Matthew M. Chingos and Paul E. Peterson, “Experimentally Estimated Impacts of School Vouchers on College Enrollment and Degree Attainment,” Journal of Public Economics (February 2015).
3. What explains the positive outcomes on high school graduation?
Is it peer effects? Do private schools have lower graduation standards? Or are the private schools doing something right when it comes to getting kids across the finish line? Wolf believes it’s the lattermost explanation. He talks about a Milwaukee private school vice principal who explained his philosophy: Student success is a three-legged stool that requires the participation of the student, the parent, and the school. But if a student drops out and quits, the vice principal said, he blames the school. Wolf believes that this sense of ownership is part of the secret sauce in affecting student outcomes, including graduation rates, but also better civic participation and lower rates of criminality.
4. What are the competitive effects of voucher programs on traditional public schools?
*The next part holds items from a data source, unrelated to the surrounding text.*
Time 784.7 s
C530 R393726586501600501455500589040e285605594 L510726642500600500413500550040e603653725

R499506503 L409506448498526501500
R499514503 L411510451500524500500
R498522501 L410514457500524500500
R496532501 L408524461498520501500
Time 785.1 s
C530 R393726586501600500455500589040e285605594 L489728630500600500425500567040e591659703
There is overwhelming evidence that competition helps public schools. Wolf says that “this idea that public schools are a fragile ecosystem, and they can only serve students if they have no competition...that claim has been completely debunked.” He explains that twenty-six out of twenty-eight studies on the effect of choice program launches or expansions show positive effects. The research for competitive effects actually has identified several mechanisms behind the impact. It finds that public schools improve communication with parents and are more likely to fire ineffective staff and try new interventions when faced with the possibility of losing students to private schools.
Anna J. Egalite, Jonathan N. Mills, “Competitive Impacts of Means-Tested Vouchers on Public School Performance: Evidence from Louisiana,” (January 2021).
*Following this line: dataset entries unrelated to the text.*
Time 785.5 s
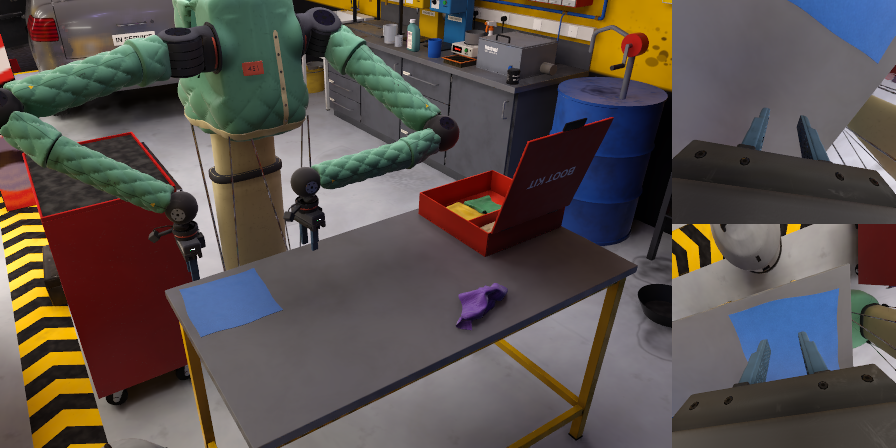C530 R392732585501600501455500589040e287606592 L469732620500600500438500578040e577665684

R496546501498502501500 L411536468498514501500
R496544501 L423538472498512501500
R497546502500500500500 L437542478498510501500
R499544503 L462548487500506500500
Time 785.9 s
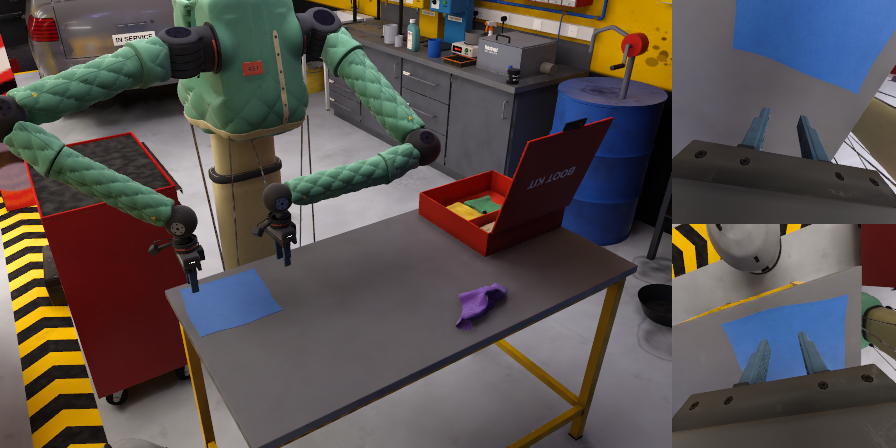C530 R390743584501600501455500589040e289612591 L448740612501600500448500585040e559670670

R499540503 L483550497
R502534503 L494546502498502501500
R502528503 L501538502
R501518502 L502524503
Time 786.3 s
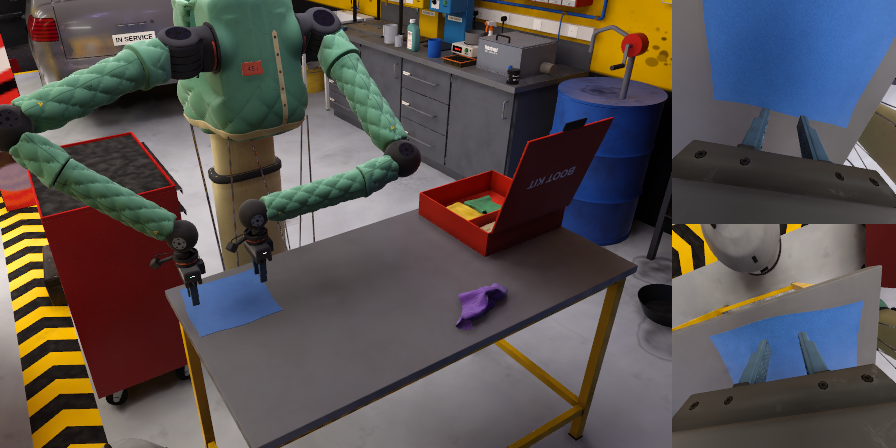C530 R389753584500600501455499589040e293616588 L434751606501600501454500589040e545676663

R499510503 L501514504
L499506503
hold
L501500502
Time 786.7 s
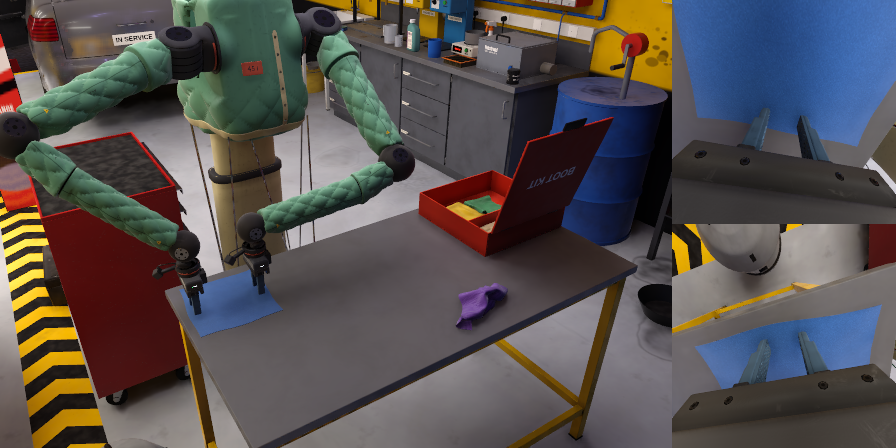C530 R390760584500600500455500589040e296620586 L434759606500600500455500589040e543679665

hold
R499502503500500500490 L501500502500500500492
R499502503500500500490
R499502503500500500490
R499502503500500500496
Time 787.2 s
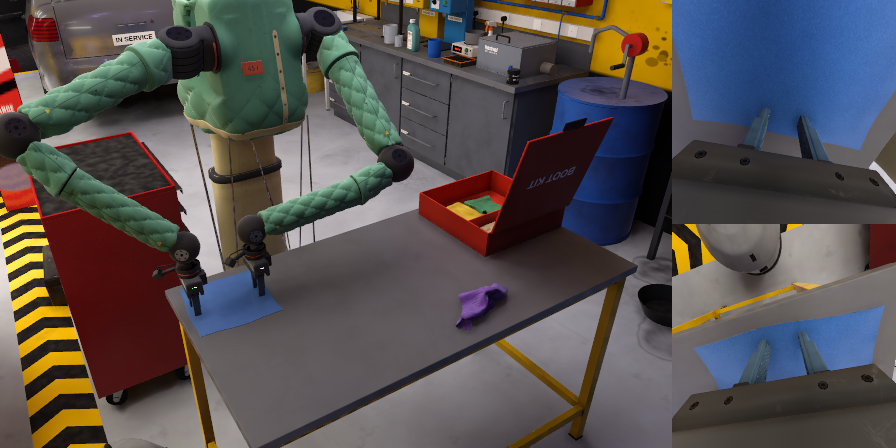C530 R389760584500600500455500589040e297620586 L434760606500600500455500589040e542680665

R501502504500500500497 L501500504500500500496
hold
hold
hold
David N. Figlio, Cassandra M.D. Hart and Krzysztof Karbownik, “Effects of Scaling Up Private School Choice Programs on Public School Students,” NBER Working Paper #26758 (February 2020).
David Figlio and Krzysztof Karbownik, “Evaluation of Ohio’s EdChoice Scholarship Program: Selection, Competition, and Performance Effects,” Thomas B. Fordham Institute (July 2016).
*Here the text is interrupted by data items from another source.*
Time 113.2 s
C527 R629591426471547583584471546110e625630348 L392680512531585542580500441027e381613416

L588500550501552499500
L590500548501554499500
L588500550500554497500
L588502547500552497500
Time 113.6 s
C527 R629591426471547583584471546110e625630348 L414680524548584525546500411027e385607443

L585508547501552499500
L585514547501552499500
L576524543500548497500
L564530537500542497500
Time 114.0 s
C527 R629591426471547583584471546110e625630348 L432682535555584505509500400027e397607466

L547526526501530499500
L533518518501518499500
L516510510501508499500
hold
Cecilia E. Rouse, Jane Hannaway, Dan Goldhaber, and David Figlio (2013), “Feeling the Florida Heat? How Low-Performing Schools Respond to Voucher and Accountability Pressure,” American Economic Journal: Economic Policy (May 2013).
5. How challenging is it to conduct studies on vouchers in districts that have a mixed education ecosystem, such as those with high charter school enrollment?
Isolating the effects of one form of choice makes it harder to evaluate effectiveness and puts downward pressure on the effects. In other words, school choice studies may be underestimating the impact of certain kinds of choice because of the abundance of options. However, many scholars have found ways of controlling for this by using distance from public schools or the concentration of private schools in an area in their analyses. Here are two examples of studies using these kinds of variables:
Anna J. Egalite, Ashley Gray, and Trip Stallings, “A Comprehensive Evaluation of the North Carolina Opportunity Scholarship Program,” Reports 1–7, North Carolina State University (2017–2020).
David Figlio and Cassandra M. D. Hart, “Competitive Effects of Means-Tested School Vouchers,” American Economic Journal: Applied Economic (2014).
6. The final question: What is the fairest critique made against the use of vouchers by thoughtful scholars who see the research but remain skeptical?
Giving parents the freedom to choose doesn’t necessarily mean they’ll make the choices that some experts prefer, or the choices that lead to what some may deem to be the most socially desirable outcome. It means policymakers and reformers must accept some loss of control. For instance, families of color may choose urban charter schools where their ethnic or racial group is the majority, leading to segregation. But the question Wolf raises to skeptics of vouchers is: “Do the benefits outweigh the costs?” To which he answers, “Yes, they do.”